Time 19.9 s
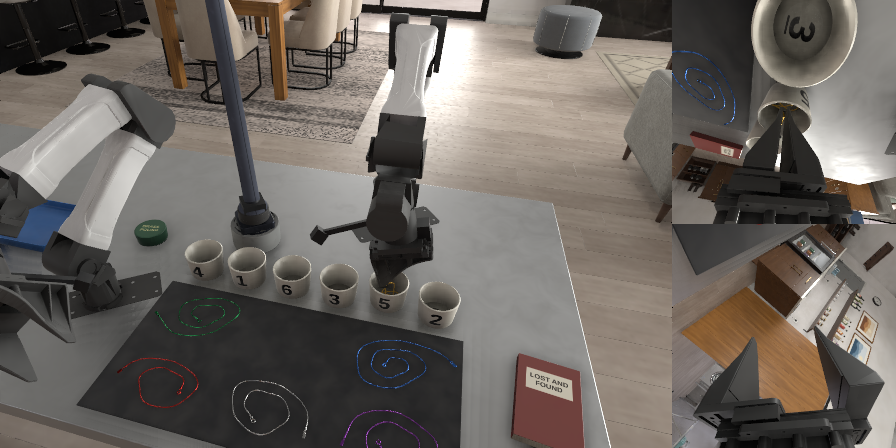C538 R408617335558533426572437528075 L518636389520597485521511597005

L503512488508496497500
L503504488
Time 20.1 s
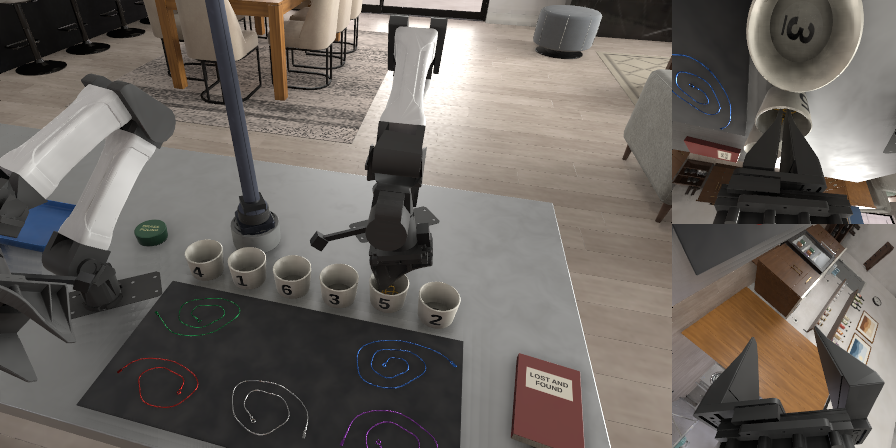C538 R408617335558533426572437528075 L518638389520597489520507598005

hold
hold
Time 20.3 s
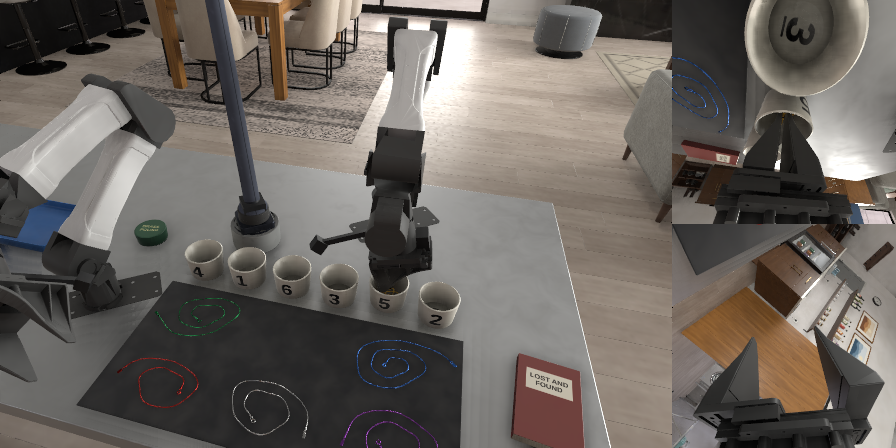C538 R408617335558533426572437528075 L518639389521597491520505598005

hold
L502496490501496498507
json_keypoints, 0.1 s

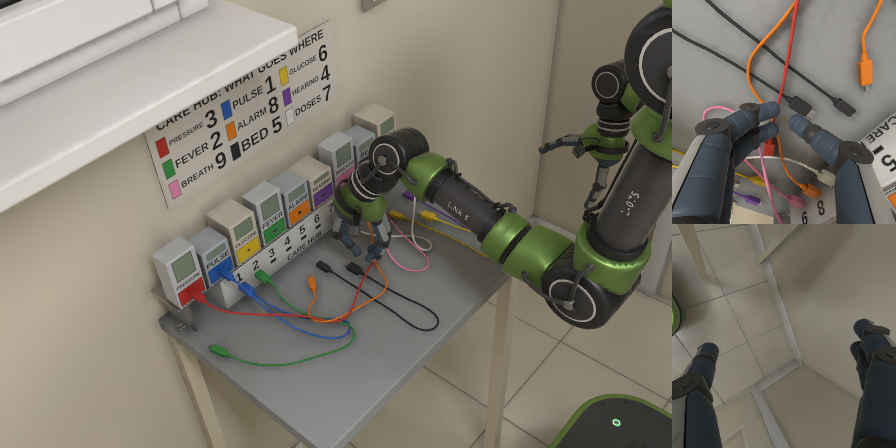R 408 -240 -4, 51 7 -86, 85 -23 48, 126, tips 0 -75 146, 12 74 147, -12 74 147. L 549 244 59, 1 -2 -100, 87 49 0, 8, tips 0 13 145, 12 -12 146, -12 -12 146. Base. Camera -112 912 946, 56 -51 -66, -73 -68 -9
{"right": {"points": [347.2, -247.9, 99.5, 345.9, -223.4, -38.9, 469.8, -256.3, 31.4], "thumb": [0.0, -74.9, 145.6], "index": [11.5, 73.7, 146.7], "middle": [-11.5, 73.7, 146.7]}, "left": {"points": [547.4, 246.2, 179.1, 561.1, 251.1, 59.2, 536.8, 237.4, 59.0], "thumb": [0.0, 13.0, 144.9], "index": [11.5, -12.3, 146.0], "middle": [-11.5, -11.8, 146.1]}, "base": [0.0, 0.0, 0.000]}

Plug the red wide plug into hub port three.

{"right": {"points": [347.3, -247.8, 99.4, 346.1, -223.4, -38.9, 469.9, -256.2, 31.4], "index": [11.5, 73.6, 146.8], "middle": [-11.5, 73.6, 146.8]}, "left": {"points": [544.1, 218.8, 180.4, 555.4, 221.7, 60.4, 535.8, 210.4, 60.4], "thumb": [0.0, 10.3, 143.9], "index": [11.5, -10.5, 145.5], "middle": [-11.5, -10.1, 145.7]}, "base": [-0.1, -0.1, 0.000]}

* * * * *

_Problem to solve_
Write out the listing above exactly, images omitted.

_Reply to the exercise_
Time 19.9 s
C538 R408617335558533426572437528075 L518636389520597485521511597005

L503512488508496497500
L503504488
Time 20.1 s
C538 R408617335558533426572437528075 L518638389520597489520507598005

hold
hold
Time 20.3 s
C538 R408617335558533426572437528075 L518639389521597491520505598005

hold
L502496490501496498507
json_keypoints, 0.1 s

R 408 -240 -4, 51 7 -86, 85 -23 48, 126, tips 0 -75 146, 12 74 147, -12 74 147. L 549 244 59, 1 -2 -100, 87 49 0, 8, tips 0 13 145, 12 -12 146, -12 -12 146. Base. Camera -112 912 946, 56 -51 -66, -73 -68 -9
{"right": {"points": [347.2, -247.9, 99.5, 345.9, -223.4, -38.9, 469.8, -256.3, 31.4], "thumb": [0.0, -74.9, 145.6], "index": [11.5, 73.7, 146.7], "middle": [-11.5, 73.7, 146.7]}, "left": {"points": [547.4, 246.2, 179.1, 561.1, 251.1, 59.2, 536.8, 237.4, 59.0], "thumb": [0.0, 13.0, 144.9], "index": [11.5, -12.3, 146.0], "middle": [-11.5, -11.8, 146.1]}, "base": [0.0, 0.0, 0.000]}

Plug the red wide plug into hub port three.

{"right": {"points": [347.3, -247.8, 99.4, 346.1, -223.4, -38.9, 469.9, -256.2, 31.4], "index": [11.5, 73.6, 146.8], "middle": [-11.5, 73.6, 146.8]}, "left": {"points": [544.1, 218.8, 180.4, 555.4, 221.7, 60.4, 535.8, 210.4, 60.4], "thumb": [0.0, 10.3, 143.9], "index": [11.5, -10.5, 145.5], "middle": [-11.5, -10.1, 145.7]}, "base": [-0.1, -0.1, 0.000]}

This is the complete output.